Je größer der Einfluss der eigenen Partei, desto mehr und bessere Boni soll’s im PvE geben. Vielleicht mehr Gesundheit und mehr Ausdauer, ganz wie in DAoC. Zenimax Online wollte diesbezüglich noch nicht ins Detail gehen. Die Fraktion, die einen bestimmten Punktestand in Cyrodiil erstritten hat, darf in die Kaiserstadt einfallen und dort Molag Bals Daedra-Armeen bekämpfen.

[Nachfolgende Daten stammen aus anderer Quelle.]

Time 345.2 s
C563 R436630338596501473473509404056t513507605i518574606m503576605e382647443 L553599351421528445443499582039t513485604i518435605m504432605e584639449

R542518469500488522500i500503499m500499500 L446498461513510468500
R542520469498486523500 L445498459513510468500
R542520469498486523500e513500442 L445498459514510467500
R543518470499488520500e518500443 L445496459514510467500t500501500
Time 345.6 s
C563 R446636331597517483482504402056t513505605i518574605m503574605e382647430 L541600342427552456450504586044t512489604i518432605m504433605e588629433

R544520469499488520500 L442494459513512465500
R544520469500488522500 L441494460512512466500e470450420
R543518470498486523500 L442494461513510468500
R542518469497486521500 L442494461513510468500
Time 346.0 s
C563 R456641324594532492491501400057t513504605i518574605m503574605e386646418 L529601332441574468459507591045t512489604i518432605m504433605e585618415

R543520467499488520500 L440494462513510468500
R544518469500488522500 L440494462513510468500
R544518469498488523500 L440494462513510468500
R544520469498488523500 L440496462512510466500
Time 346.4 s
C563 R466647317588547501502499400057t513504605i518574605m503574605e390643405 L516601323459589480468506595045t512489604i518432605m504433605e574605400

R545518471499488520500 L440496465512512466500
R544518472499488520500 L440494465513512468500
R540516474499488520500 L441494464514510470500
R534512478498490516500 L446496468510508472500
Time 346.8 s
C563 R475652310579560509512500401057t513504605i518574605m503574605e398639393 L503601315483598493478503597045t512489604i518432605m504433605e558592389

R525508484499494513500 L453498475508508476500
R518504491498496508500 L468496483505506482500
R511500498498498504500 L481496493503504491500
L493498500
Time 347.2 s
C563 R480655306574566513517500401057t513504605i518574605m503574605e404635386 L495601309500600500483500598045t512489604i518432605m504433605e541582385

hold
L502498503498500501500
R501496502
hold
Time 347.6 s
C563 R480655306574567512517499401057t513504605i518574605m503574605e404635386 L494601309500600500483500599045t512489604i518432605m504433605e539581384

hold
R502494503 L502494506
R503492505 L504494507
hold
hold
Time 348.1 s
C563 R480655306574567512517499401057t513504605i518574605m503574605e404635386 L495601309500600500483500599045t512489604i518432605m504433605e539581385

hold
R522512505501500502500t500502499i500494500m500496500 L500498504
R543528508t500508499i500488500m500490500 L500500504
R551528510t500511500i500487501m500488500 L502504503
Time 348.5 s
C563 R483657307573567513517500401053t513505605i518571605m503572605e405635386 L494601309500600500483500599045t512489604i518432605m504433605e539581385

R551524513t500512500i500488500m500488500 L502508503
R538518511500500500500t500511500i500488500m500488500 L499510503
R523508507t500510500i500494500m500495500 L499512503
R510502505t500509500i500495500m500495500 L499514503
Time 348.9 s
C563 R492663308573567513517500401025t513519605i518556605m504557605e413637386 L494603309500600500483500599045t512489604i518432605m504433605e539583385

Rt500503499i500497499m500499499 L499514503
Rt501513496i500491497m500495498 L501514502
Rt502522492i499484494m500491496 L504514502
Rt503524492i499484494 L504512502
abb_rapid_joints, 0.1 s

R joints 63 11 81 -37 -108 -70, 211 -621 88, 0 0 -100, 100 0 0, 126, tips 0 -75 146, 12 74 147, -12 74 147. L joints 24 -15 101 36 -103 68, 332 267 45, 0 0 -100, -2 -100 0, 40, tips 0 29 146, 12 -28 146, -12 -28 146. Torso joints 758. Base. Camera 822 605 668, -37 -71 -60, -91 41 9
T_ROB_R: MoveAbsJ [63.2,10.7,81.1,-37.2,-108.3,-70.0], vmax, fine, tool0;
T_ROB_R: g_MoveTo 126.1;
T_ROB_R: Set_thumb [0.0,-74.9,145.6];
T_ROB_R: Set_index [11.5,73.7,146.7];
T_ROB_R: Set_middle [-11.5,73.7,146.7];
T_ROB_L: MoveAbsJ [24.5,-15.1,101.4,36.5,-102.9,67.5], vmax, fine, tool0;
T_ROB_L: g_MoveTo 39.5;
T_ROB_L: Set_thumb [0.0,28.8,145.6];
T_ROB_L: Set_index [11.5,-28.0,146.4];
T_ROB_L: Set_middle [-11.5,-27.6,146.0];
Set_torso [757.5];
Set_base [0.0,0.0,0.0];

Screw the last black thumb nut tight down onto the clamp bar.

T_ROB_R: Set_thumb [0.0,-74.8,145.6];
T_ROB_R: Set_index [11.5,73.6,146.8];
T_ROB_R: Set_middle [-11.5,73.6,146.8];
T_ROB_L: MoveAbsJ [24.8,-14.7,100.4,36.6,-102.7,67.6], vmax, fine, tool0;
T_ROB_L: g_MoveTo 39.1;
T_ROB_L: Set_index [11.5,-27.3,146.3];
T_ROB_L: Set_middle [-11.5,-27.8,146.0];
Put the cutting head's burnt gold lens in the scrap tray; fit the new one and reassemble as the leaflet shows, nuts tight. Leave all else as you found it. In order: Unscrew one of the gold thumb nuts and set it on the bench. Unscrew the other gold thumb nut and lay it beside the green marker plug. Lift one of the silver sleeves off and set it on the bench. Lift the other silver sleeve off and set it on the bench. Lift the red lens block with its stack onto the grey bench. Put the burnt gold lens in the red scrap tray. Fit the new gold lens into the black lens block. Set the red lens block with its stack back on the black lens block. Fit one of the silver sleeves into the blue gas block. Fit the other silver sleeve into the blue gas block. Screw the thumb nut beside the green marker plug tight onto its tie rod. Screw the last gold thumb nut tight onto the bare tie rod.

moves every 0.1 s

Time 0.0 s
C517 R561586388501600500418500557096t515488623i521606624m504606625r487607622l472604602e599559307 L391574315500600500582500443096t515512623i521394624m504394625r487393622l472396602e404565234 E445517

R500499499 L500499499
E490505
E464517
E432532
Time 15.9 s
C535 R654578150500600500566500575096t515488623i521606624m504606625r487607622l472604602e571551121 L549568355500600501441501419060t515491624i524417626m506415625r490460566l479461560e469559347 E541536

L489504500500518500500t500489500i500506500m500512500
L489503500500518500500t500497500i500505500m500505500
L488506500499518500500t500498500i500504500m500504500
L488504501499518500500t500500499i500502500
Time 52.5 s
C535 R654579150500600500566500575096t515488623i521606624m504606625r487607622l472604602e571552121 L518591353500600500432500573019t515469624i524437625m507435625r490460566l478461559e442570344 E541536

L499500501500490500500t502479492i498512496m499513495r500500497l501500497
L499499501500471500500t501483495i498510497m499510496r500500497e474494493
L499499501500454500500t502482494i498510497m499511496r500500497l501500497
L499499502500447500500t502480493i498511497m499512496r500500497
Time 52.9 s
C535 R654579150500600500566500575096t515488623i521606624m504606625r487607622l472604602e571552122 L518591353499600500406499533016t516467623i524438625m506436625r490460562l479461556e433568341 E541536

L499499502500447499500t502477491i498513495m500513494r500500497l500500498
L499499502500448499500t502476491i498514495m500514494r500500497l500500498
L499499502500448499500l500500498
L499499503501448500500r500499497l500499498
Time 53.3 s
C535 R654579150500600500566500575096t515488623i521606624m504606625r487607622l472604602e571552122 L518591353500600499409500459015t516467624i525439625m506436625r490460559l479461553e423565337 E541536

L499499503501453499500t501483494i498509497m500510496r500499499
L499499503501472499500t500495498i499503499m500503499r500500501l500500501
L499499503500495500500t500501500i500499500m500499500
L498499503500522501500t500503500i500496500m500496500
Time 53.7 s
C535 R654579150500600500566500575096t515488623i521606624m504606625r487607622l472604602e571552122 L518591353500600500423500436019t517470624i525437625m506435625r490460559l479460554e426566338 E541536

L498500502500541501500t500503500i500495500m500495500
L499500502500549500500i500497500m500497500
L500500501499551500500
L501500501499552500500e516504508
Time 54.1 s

Der Spieler, der sich bei der Eroberung am besten geschlagen hat (wie TESO das genau berechnen wird, wissen wir noch nicht, weil’s die Entwickler selbst noch nicht hundertprozentig wissen), wird automatisch Kaiser. Diese Auszeichnung ist an keine besonderen Aufgaben oder gar Vergünstigungen gekoppelt. Man ist eben »nur« für eine gewisse Zeit der coolste Spieler auf dem ganzen Server. Was wir persönlich sehr verlockend finden. Wir sind allerdings zunächst mal gespannt, welche Spieler TESO im Endeffekt ansprechen soll: Die Fans der Solospiele oder dann doch eher MMO-Begeisterte?

Wie soll ein Spiel in Tamriel ohne den Gottvater der TES-Reihe Todd Howard funktionieren? Die Antwort ist einfach: Man besucht das verantwortliche Team inklusive Todd täglich, stimmt sich ab, holt Feedback ein und feilt, damit am Ende die Geschichte in die Welt passt und alle glücklich sind. Ins Gameplay-Design redet das Skyrim-Team aber nicht rein, weil die Anforderungen für eine persistente Welt mit kooperativen und kompetitiven Abenteuern ganz andere sind, als bei einem abgeschlossenen Offline-Rollenspiel.
Einer dieser MMO-Mechanismen ist das neue Finesse-System, das Spieler für besonders gewitztes Vorgehen in Kämpfen belohnen soll. Hat man genügend dieser Finesse-Zähler gesammelt, darf der Spieler einen besonders mächtigen »Ultimate-Angriff« auf seine Feinde niederregnen lassen. Eine Befürchtung dabei: Kommt man in einer offenen MMO-Spielwelt überhaupt zum taktischen Kämpfen, wenn einem jeder andere Spieler in der Zwischenzeit die Feinde wegnimmt?

Wie uns ZeniMax beruhigt, sollen beide Spielertypen bedient werden. Man erhält zwar mehr Zähler, wenn man taktisch klug spielt, also die Defensive sucht, wenn ein Angriff naht und zur Offensive bläst, wenn der Gegner taumelt. Tötungen an sich lassen aber auch die Finessezähler hochjagen. Und tötet man durch die Überzahl schneller, wird man über die Quantität entlohnt. Allerdings können Monster auch um Hilfe schreien, wenn sie in Unterzahl keine Chance zu haben scheinen.